Scenario C – Credential/signing abuse

  • Objective: test whether compromising a single signer or automation identity enables unauthorized upgrades, parameter changes, or treasury drains.
  • Execution:
  1. Enumerate identities with sensitive signing rights (operators, CI tokens, service accounts invoking KMS/HSM, multisig participants).
  2. Simulate compromise (re-use their credentials/keys within the lab scope).
  3. Attempt privileged actions: upgrade proxies, change risk parameters, mint/pause assets, or trigger governance proposals.
  • Measurement: Do KMS/HSM logs raise anomaly alerts (time-of-day, destination drift, burst of high-risk operations)? Can policies or multisig thresholds prevent unilateral abuse? Are throttles/rate limits or additional approvals enforced?

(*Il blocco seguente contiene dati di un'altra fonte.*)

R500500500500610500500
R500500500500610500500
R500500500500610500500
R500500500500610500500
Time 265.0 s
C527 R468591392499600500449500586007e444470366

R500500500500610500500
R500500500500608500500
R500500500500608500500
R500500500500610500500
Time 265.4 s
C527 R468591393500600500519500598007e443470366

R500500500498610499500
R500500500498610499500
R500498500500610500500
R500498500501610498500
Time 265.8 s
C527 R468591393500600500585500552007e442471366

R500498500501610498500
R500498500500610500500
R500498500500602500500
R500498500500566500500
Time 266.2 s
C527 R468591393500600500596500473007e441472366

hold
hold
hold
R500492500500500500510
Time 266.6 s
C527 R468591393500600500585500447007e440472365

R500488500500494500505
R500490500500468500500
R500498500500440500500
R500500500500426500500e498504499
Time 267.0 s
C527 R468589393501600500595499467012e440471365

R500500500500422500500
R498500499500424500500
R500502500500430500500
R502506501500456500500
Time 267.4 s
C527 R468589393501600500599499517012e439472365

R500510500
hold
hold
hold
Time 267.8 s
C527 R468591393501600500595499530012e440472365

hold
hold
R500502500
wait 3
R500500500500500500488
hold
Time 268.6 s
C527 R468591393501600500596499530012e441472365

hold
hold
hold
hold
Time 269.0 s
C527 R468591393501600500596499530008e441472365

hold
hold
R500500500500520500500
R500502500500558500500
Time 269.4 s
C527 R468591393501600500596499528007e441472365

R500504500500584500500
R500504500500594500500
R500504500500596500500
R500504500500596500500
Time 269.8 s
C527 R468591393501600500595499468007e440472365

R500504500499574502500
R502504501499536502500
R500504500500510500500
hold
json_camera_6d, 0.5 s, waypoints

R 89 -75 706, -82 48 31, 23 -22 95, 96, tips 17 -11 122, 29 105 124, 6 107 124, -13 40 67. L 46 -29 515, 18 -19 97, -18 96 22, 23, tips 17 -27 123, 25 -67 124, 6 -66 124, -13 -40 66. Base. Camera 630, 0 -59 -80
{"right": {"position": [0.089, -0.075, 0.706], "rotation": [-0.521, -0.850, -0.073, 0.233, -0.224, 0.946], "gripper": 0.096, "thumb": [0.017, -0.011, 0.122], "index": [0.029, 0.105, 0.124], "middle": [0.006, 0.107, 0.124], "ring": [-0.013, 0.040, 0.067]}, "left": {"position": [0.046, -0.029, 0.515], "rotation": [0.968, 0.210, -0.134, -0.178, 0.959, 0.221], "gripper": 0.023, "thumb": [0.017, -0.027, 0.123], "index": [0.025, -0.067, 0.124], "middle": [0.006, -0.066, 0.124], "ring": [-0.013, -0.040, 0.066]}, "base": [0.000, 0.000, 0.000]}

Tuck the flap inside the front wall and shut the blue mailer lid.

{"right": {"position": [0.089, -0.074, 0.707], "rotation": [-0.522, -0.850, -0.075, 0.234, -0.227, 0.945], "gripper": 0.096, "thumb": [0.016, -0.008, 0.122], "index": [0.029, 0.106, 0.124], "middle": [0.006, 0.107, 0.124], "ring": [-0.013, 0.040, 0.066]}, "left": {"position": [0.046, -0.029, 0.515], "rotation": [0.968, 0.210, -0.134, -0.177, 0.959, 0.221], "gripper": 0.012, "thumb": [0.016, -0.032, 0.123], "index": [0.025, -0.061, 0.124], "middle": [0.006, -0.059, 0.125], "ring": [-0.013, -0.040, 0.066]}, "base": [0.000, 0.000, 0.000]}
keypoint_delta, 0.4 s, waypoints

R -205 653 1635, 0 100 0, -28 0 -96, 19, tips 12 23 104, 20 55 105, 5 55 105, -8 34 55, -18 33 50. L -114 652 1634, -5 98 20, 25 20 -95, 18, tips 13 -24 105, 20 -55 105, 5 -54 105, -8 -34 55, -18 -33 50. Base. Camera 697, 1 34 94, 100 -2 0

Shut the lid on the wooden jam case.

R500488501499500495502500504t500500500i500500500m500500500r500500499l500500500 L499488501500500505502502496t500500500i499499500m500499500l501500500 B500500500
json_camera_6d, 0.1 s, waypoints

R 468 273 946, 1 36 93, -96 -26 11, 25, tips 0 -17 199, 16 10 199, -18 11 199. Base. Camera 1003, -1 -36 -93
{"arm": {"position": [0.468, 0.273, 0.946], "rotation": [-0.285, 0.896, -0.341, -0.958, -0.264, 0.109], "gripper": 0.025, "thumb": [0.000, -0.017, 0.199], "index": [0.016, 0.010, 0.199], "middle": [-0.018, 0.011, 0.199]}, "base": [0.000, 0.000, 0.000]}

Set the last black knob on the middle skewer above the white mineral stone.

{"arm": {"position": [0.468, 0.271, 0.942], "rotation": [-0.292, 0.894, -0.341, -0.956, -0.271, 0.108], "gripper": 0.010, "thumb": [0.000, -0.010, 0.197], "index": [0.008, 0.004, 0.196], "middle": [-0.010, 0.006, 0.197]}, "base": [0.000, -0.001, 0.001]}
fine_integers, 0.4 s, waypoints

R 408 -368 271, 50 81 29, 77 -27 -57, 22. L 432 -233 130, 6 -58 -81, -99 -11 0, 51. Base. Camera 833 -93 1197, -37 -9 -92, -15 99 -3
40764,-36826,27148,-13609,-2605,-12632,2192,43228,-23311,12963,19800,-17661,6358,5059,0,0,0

Scenario D – Cross-chain evasion & traceability gaps

  • Objective: evaluate how well defenders can trace and interdict assets rapidly laundered across bridges, DEX routers, and privacy hops.
  • Execution:
  1. Chain together lock/mint operations across common bridges, interleave swaps/mixers on each hop, and maintain per-hop correlation IDs.
  2. Accelerate transfers to stress monitoring latency (multi-hop within minutes/blocks).
  • Measurement: Time to correlate events across telemetry + commercial chain analytics, completeness of the reconstructed path, ability to identify choke points for freezing in a real incident, and alert fidelity for abnormal cross-chain velocity/value.